Zeljko Ivanek, figure familière des génériques télé et ciné, est également un sergent Rantanplan.



Des seconds rôles pas si seconds



Les acteurs-trices sont au même niveau. Peter Dinklage, nain viril sorti de Freaks - La monstrueuse parade (Freaks, Tod Browning, 1932), Fellini, Les nains aussi ont commencé petits (Auch Zwerge haben klein angefangen, Werner Herzog, 1970), également Tyron Lannister dans Game of Thrones, est touchant dans une étrange scène de drague. Le flic, ex-mari de Mildred, Hawkes en Charlie, se tape une jeunette écervelée en short de … 19 ans qui arrive à sortir, à la lecture d'un marque-page, que « La haine attise la haine ». La belle gueule Caleb Landry Jones (Red Welby), aux chemises incroyables, a été vu dans The social Network (David Fincher, 2010) et dans Queen and country (Boorman, 2014), Twin Peaks (David Lynch, 2017), Get Out (Jordan Peele, 2017) et The Florida Project (Sean Baker, 2017).
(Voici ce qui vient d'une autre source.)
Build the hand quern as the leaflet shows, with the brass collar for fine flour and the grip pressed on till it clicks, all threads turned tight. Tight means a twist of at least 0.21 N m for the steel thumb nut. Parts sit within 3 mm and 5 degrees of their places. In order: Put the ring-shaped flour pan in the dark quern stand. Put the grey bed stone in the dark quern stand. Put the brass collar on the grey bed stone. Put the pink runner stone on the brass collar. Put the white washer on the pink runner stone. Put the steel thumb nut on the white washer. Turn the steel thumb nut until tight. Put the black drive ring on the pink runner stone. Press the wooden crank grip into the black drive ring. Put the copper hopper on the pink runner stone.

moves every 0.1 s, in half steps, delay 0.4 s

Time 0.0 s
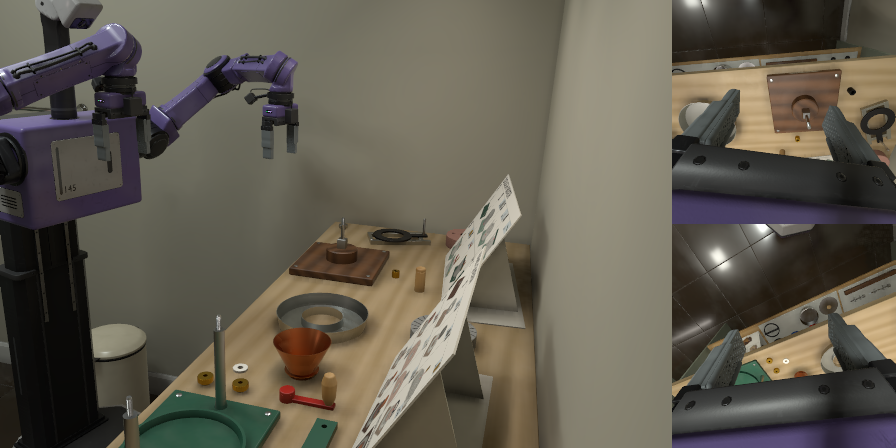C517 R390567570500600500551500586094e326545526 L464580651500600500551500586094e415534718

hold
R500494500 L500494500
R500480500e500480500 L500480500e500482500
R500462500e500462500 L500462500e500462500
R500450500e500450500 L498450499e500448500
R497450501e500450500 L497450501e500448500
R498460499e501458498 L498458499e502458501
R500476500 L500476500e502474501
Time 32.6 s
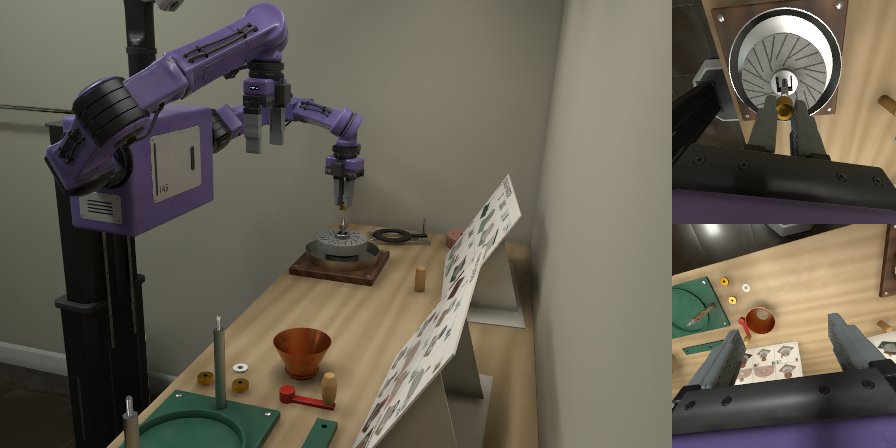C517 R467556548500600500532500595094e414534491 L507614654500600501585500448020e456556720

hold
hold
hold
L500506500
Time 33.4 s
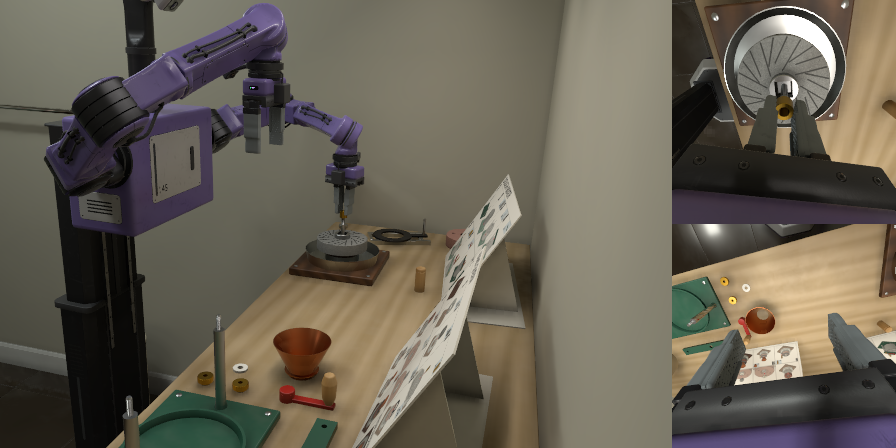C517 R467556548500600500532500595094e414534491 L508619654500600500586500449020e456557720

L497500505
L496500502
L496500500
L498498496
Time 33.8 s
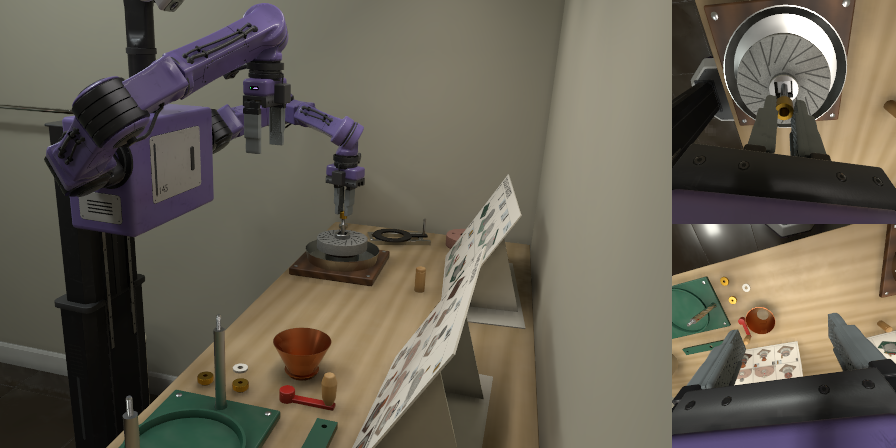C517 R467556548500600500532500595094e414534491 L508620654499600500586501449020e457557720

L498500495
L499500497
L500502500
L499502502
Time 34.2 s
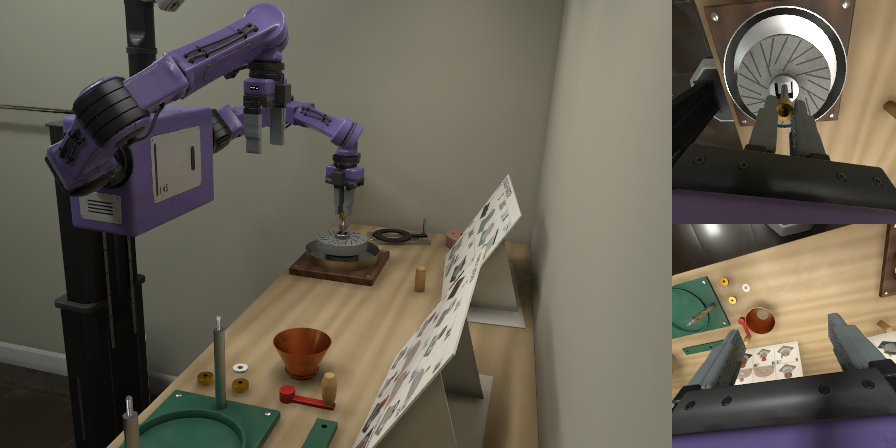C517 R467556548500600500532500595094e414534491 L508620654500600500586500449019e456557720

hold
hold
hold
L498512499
Il a débuté dans No Country for Old Men – op. cit.). Un directeur d'agence de pub qui lit Flannery O'Connor n'est pas fondamentalement mauvais ! Enfin, celui qui remet les pendules à l'heure au commissariat, Clarke Peters, dégage une véritable classe et laisse songer à une réincarnation de Morgan Freeman.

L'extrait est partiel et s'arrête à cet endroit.